Before college his most significant relationship was with a girl. They’d meet at Salvat's apartment, he’d play her the opera Carmen, and she’d play him Throbbing Gristle, daubing him with makeup to make him look like Placebo’s Brian Molko. He cringes a little at what he calls this “super wanky, super embarrassing 17-year-old shit,” but he laughs too. I ask him if his girlfriend knew he was bisexual. “Yeah, and she fucking loved it!” he exclaims. “But I wasn’t bisexual when I was with her, and I wasn’t bisexual when I was with [my ex-boyfriend]. I feel like the ultimate betrayal is to cheat with the opposite gender.” Salvat’s next impactful relationship was with the aforementioned man; a partnership which lasted two and a half years. The singer’s perfectly candid about the particulars of why this relationship floundered, but he’s also wholly uninterested in the labels the world is keen to pin to Salvat thanks to his romantic choices.

“After my girlfriend it was like, I must be gay because this is how it works right?” he says. “Then I realized when I was with [my ex-boyfriend], I’m not actually just gay. Then there was a period of confusion where I was like, what am I? Then I realized the only reason I’m searching for an answer is to quickly explain it to other people. For a while [I was like] I don’t want to make an issue about this, but then I decided it’s important because other people were saying, what are you hiding, and I hate that feeling. That’s when I released the ‘Hustler’ video. It’s cool, that’s out, and I just live my life. I have no interest in becoming a spokesperson for alternative sexual identity. That’s not my calling, and I don’t think I’d do a very good job at it. But I’m there waving the flag, loving everyone.”

Salvat’s been single for the past three years, and in that time there have been precipice moments with both sexes, but he’s holding out for something powerful, for that spark. All this relationship talk eventually leads to a whole lot of sex talk, on which Salvat has some strong opinions—sex before bed always becomes stale and routine, sex before dinner is OK as long as you go out and do something afterwards, and sex on a lunch break is best. "Sex is a very important element in relationships, particularly, I’d say in the first couple of years, particularly in your 20s. If you’re not having sex what’s the point?” 

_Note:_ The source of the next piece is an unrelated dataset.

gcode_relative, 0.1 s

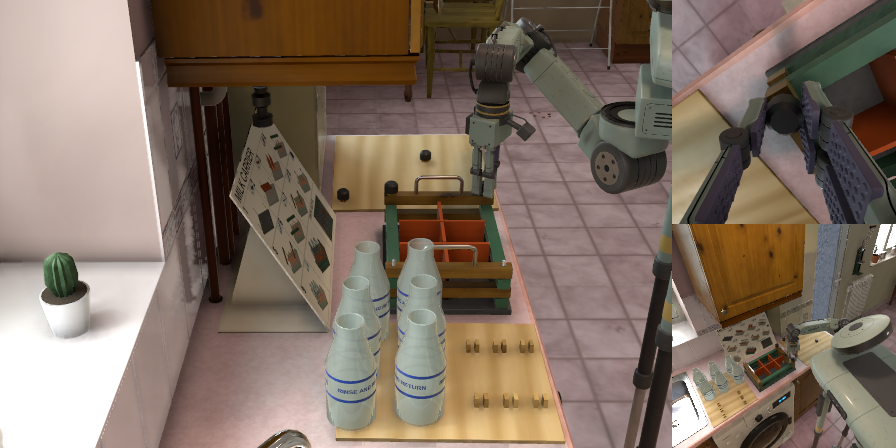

“Every Night” was the first Salvat song I stumbled across back in 2014. I loved it instantly because it’s reminiscent of two of my favorite songs on Earth: Chris Isaak’s “Wicked Game” and The Flamingo’s 1959 swoon tune, “I Only Have Eyes for You.” I was freshly out of the most formative relationship of my life, and, although the song wasn’t a source of solace in the traditional sense of it expressing my state of mind to a tee, for me it was an escapist tale. It was a reminder that at some point I might feel it again—that heat when you’re a hair’s breadth away and you know exactly what’s coming. When the mundanity of the day can’t tick away fast enough till you can flee back to your own universe and satisfy that need to devour someone and make everything else disappear.

Salvat is a good sport and indulges me with one more story behind the song: “Sonically that’s my favorite on the album, for sure. That song is like a hot night. That was about punching well above your weight, but you have a sexual chemistry that really works, and it’s fun. And also, as man, coming to terms with the fact that you’re thoroughly average: You’re not 6'2" and built like a fucking brick shithouse with the face of a god; nor are you a weasel scurrying around—you’re somewhere in between. There’s a lot of people somewhere in between.” He pauses. “But it’s not about that, actually, it’s about a whole bunch of other fun stuff. Like fun sex stuff, like how good your tongue works…”

“Wait what? Your tongue?” I ask, “You’ve got special skills?” This is entirely not what I expected.

“Hey!” he retorts. “Yeah, I’ve got special skills!” And then we both laugh.